I hate having to argue with them every single time I want to make their life comfortable, fun and full of happiness. There are times when I lose it and end up scolding them or arguing in a high pitch. I regret it as soon as the words leave my mouth, but it is always too late. I’d already hurt them. Then begins the cycle of asking for forgiveness, and everything goes back to normal… until it happens again, and then again. And I detest myself for it. This is something that I can’t forgive myself for. I am striving to control my temper, and practice patience with them just as they did while raising us.
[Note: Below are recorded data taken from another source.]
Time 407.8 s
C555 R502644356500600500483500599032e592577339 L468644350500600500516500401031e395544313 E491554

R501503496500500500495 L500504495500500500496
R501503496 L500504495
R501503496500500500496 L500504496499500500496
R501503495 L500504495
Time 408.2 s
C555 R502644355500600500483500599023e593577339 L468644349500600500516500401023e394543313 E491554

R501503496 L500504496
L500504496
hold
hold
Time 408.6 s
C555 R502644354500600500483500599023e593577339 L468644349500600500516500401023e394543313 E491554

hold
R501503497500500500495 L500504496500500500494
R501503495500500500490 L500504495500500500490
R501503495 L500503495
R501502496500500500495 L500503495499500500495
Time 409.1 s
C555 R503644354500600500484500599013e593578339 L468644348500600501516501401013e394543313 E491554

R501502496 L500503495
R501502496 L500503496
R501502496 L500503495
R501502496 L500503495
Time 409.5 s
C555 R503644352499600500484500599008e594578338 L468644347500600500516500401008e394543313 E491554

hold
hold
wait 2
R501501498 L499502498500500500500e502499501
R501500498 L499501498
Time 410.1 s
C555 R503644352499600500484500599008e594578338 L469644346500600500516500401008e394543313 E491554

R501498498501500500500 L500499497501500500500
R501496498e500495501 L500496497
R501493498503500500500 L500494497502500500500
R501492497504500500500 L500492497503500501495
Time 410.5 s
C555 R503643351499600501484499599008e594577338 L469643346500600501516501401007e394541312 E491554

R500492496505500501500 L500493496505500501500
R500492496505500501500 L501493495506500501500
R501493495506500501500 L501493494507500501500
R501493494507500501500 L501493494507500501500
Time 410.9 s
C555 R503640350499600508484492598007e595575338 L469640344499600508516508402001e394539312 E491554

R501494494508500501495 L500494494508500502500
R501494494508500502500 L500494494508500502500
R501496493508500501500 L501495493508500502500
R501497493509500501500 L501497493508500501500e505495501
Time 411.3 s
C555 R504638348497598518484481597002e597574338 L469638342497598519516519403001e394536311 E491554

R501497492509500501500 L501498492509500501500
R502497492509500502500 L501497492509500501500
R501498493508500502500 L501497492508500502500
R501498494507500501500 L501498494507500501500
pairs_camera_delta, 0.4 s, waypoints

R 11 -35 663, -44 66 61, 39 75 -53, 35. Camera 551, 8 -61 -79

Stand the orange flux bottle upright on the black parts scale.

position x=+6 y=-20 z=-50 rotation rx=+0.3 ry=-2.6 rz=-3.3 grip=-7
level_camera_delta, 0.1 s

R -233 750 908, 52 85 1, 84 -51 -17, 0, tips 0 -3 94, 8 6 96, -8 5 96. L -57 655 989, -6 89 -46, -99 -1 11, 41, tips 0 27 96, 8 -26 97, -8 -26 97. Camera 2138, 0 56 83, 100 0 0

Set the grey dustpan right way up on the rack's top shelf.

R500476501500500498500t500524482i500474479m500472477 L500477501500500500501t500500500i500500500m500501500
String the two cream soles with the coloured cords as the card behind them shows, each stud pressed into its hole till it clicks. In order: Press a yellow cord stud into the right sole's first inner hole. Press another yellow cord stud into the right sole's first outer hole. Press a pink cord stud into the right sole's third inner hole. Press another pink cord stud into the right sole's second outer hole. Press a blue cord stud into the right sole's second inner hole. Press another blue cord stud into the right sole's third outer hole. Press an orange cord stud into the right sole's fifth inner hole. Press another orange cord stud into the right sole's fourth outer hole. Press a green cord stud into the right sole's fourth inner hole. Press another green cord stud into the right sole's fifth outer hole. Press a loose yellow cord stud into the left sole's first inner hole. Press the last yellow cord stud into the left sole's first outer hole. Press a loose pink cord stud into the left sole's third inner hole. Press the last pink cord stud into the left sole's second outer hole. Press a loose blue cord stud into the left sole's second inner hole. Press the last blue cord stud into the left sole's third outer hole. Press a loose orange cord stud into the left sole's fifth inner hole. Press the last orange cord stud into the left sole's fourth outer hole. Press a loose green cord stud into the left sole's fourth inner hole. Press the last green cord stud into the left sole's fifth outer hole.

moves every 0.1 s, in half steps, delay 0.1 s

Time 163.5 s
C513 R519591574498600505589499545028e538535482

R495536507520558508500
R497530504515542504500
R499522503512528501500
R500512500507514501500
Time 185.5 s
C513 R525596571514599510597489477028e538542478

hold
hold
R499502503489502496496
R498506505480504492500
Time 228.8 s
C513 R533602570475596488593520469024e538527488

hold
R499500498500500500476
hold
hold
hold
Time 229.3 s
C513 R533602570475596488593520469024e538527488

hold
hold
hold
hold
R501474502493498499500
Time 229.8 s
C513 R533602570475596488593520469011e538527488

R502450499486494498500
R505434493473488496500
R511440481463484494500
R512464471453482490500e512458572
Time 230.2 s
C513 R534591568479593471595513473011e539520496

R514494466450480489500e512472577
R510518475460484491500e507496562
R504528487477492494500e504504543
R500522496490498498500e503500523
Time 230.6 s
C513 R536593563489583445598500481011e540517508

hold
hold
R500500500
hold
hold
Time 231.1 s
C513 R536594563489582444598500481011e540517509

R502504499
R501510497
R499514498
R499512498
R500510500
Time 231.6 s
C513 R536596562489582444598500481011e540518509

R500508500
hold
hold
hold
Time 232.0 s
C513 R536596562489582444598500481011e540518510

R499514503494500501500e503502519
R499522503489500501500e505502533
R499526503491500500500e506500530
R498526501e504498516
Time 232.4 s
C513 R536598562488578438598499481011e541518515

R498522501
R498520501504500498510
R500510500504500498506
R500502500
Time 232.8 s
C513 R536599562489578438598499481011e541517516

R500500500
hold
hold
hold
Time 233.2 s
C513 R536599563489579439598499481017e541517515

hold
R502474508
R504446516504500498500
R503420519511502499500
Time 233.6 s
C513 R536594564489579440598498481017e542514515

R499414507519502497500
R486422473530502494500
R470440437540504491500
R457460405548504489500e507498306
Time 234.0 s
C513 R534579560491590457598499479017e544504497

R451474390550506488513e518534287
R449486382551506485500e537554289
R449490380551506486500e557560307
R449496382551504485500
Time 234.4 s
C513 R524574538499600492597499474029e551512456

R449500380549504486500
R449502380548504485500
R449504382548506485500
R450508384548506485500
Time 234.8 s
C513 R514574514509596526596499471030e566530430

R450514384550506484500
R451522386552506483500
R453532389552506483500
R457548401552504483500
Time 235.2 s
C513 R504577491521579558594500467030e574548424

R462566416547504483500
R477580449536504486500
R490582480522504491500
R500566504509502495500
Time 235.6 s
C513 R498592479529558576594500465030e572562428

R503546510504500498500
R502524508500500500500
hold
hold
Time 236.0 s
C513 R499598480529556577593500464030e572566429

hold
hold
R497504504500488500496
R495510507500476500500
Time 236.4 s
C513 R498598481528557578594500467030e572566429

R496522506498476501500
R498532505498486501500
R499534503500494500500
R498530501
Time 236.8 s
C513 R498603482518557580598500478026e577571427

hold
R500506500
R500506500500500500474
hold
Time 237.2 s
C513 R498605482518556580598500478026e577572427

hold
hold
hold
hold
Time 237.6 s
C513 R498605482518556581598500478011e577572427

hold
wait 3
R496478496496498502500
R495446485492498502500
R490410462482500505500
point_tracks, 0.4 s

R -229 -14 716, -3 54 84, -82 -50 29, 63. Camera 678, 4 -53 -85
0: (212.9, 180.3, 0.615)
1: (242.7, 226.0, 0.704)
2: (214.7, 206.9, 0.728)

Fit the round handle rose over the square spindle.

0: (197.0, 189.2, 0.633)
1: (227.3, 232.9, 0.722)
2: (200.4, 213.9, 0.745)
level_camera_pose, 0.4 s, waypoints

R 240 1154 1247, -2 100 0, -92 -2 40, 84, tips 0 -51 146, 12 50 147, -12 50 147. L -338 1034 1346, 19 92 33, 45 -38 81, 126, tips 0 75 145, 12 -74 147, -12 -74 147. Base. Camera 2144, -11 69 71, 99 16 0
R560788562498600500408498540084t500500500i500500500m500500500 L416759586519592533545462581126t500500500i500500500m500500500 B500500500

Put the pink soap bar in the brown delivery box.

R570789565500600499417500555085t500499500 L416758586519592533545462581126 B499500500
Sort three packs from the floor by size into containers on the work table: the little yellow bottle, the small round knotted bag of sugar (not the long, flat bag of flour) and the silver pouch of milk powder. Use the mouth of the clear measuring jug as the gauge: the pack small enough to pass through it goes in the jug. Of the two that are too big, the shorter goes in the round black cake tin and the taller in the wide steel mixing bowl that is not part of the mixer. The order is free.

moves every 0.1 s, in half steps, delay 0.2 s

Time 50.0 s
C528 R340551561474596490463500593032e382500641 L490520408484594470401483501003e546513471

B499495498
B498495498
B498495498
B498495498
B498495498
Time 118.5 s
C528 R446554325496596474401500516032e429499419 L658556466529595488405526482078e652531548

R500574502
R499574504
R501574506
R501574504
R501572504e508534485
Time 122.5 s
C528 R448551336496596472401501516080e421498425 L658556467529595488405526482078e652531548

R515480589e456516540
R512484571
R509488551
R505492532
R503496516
I don’t think we were ideal kids, just as they are not ideal parents… in fact, there is nothing ‘ideal’ about anyone. We all have flaws, and we have to deal with them the best way we can to co-exist peacefully. The important thing to remember is that we need to do this with more patience, kindness, and a larger heart.

Cheers to every parent out there. Thanks for doing everything you did for us to make us what we are today. And please remember that we do what we do because we love you and want the best for you, just as you do for us. And do forgive us if we lose it sometimes. After all, you must’ve had those moments too while you were raising us. And do help us forgive ourselves too, because we really need your help with this one. Love you!